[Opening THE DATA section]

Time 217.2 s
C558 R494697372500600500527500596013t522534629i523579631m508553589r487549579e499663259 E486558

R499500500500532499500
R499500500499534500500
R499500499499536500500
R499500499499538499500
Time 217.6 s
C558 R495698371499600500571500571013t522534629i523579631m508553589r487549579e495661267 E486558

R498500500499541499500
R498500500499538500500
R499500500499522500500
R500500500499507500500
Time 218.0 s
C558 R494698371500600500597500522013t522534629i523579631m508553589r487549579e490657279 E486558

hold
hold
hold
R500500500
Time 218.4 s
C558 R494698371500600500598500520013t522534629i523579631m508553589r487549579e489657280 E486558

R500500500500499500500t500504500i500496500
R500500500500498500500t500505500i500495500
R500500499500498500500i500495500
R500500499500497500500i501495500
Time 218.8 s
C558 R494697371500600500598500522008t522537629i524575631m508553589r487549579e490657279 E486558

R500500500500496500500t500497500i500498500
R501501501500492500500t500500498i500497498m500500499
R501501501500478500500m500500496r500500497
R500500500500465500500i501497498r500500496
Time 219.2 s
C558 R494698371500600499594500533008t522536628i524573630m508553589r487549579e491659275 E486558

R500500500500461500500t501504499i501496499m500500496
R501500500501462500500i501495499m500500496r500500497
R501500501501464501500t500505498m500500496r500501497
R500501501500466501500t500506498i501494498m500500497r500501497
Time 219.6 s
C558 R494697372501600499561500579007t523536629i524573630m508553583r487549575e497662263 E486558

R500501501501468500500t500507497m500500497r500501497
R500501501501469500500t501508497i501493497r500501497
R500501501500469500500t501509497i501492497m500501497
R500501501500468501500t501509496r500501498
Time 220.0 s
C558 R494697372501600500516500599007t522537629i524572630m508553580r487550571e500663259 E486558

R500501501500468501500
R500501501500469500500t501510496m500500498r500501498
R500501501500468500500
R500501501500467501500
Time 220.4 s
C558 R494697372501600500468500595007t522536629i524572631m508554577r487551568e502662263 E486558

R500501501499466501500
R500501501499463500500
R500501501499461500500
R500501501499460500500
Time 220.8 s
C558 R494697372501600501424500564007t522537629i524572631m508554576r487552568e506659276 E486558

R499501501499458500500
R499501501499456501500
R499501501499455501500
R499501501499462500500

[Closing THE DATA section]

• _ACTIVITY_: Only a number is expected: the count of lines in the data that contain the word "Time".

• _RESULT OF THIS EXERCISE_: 10